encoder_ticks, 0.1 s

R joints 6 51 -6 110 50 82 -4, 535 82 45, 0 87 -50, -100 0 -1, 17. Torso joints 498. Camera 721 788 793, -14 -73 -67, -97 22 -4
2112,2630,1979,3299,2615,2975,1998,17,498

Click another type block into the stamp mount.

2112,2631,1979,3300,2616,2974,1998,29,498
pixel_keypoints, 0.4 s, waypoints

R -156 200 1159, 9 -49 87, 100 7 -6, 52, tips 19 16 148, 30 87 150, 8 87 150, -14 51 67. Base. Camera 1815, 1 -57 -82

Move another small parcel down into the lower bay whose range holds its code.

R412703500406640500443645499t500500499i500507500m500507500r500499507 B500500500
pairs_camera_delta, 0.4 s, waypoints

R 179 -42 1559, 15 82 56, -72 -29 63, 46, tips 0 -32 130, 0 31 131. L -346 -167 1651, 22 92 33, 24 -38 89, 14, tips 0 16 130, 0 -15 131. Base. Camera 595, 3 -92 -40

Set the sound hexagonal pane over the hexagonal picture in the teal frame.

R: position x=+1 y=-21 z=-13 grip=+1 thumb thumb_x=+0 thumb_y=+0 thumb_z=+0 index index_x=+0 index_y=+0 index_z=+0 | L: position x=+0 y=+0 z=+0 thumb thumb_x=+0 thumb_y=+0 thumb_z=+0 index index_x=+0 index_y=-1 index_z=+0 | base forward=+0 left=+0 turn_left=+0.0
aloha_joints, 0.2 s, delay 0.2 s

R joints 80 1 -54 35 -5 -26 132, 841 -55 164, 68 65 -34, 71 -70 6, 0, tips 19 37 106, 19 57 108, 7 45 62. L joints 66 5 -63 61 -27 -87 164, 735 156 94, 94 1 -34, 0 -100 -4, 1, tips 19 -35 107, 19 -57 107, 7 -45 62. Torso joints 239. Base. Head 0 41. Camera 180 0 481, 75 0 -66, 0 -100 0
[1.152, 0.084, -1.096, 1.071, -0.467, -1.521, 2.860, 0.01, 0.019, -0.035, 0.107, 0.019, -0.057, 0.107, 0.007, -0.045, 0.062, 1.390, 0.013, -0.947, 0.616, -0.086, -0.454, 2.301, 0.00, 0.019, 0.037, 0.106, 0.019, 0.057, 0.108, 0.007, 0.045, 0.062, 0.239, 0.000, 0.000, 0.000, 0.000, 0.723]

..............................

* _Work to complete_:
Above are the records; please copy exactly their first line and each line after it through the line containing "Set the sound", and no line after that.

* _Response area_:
encoder_ticks, 0.1 s

R joints 6 51 -6 110 50 82 -4, 535 82 45, 0 87 -50, -100 0 -1, 17. Torso joints 498. Camera 721 788 793, -14 -73 -67, -97 22 -4
2112,2630,1979,3299,2615,2975,1998,17,498

Click another type block into the stamp mount.

2112,2631,1979,3300,2616,2974,1998,29,498
pixel_keypoints, 0.4 s, waypoints

R -156 200 1159, 9 -49 87, 100 7 -6, 52, tips 19 16 148, 30 87 150, 8 87 150, -14 51 67. Base. Camera 1815, 1 -57 -82

Move another small parcel down into the lower bay whose range holds its code.

R412703500406640500443645499t500500499i500507500m500507500r500499507 B500500500
pairs_camera_delta, 0.4 s, waypoints

R 179 -42 1559, 15 82 56, -72 -29 63, 46, tips 0 -32 130, 0 31 131. L -346 -167 1651, 22 92 33, 24 -38 89, 14, tips 0 16 130, 0 -15 131. Base. Camera 595, 3 -92 -40

Set the sound hexagonal pane over the hexagonal picture in the teal frame.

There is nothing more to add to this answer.